Ovary medullary, bilobed, 1.17–1.50 mm wide, its width representing 68–74 % of proglottid width; relative size of ovary, i.e. ratio of surface of ovary to surface of proglottid (see de Chambrier et al. 2012), 6.8%. Mehlis’ gland 45–80 in diameter, representing 4–5% of proglottid width. Vaginal canal almost straight, enlarged in proximal part to form small seminal receptacle ventral to ovarian isthmus. Terminal (distal) part of vaginal canal (pars copulatrix vaginae) surrounded by discrete vaginal sphincter and numerous chromophilic cells ( Fig. 1 View FIGURES 1–4 ). Vagina anterior (57%) or posterior (43%, n = 14) to cirrus-sac.

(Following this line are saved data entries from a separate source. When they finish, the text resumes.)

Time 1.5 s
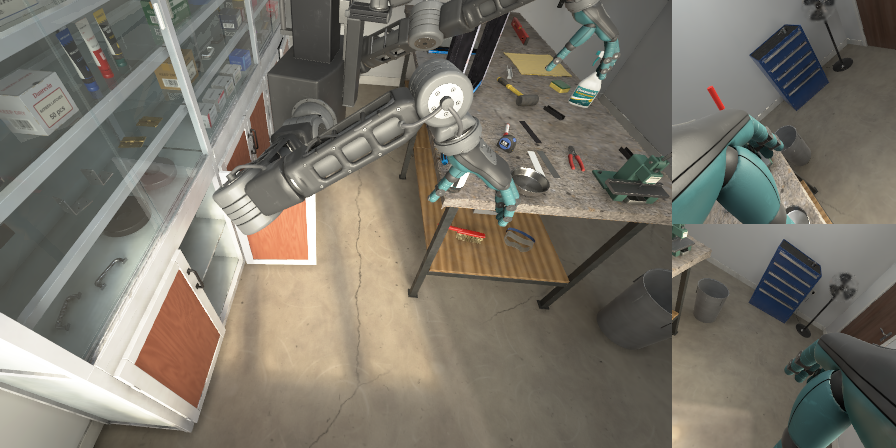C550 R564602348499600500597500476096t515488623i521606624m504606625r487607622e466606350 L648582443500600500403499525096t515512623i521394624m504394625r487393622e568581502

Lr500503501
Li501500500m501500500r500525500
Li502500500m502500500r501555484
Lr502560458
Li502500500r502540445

Vitelline follicles medullary, arranged in two lateral bands near margins of proglottids, occupying porally 88– 96% (x = 94%, n = 6) and aporally 90–98% (x = 95%, n = 6) of proglottid length; poral band interrupted at level of terminal genitalia (cirrus-sac and vagina) ( Fig. 1 View FIGURES 1–4 ).

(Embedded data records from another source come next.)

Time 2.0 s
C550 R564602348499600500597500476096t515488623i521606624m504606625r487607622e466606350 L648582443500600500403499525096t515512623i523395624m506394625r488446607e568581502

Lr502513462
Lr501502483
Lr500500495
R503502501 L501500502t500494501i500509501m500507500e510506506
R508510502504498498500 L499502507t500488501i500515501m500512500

Primordium of uterine stem medullary; present in immature proglottids. Development of uterus of type 1 according to de Chambrier et al. (2004): in immature proglottids, uterine stem straight, not reaching anterior margin, occupying most of length of proglottid but never crossing ovarian isthmus, formed by wide longitudinal band of chromophilic cells situated along midline of proglottids. In pregravid proglottids, uterus occupying up to 20% of proglottid width, with 29–32 thin-walled lateral diverticula on each side, with chromophilic cells at tips ( Fig. 1 View FIGURES 1–4 ). In gravid proglottids, diverticula occupying up to 84% of proglottid width.

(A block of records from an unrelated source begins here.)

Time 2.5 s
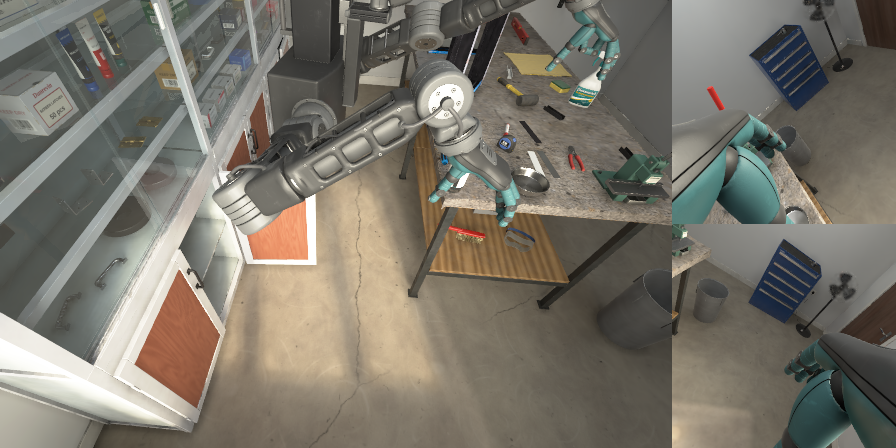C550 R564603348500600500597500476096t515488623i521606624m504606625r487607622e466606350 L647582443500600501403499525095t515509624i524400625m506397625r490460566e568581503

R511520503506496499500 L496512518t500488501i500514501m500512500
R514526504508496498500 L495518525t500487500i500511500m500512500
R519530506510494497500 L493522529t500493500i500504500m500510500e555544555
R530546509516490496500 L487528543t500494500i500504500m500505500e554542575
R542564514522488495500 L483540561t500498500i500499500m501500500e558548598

Eggs in clusters of 9– 14 eggs (x = 12, n = 6; 13– 15 eggs according to the original description; Figs. 3, 4 View FIGURES 1–4 ); Clusters 80–95 in diameter; eggs (measured in whole mount and cross sections) with bi-layered embryophore, external layer 30–35 in diameter, internal layer 20–25 in diameter, oncosphere spherical, 12–13 in diameter, with 6 embryonic hooks about 5–7 long.

Remarks. This species was described as Crepidobothrium amphiboluri by Nybelin (1917) based on incomplete specimens, none of which possessed the scolex. For this reason, considered A. amphiboluri (as Ophiotaenia amphiboluri ) as a species inquirenda. Even though the original description of A. amphiboluri was incomplete and no data on scolex morphology are available, a study of the type material of A. amphiboluri has shown that this species is valid. It has never been found since its original description and can be distinguished from congeners in Australia by the following morphological characteristics: 9– 14 eggs in a cluster, 127–152 testes, posterior position of the genital pore (62–73% of the length of proglottid), a high ratio of the surface of the ovarian surface to the surface of the proglottid (6.8%), short cirrus-sac, a small, ring-like vaginal sphincter, and a relatively small Mehlis’ gland (ratio of its width to the proglottid width only 4–5%). Only eggs in whole mounts could be studied and thus the structure of their embryophore could not be observed in sufficient detail to detect the presence of two or three layers.

In 2001 and 2003, five Pogona barbata from the type locality (Tamborine Mountain) were examined by one of the present authors (A. C.), but no proteocephalidean cestodes were found. Therefore, new material for redescription and DNA sequencing was not available.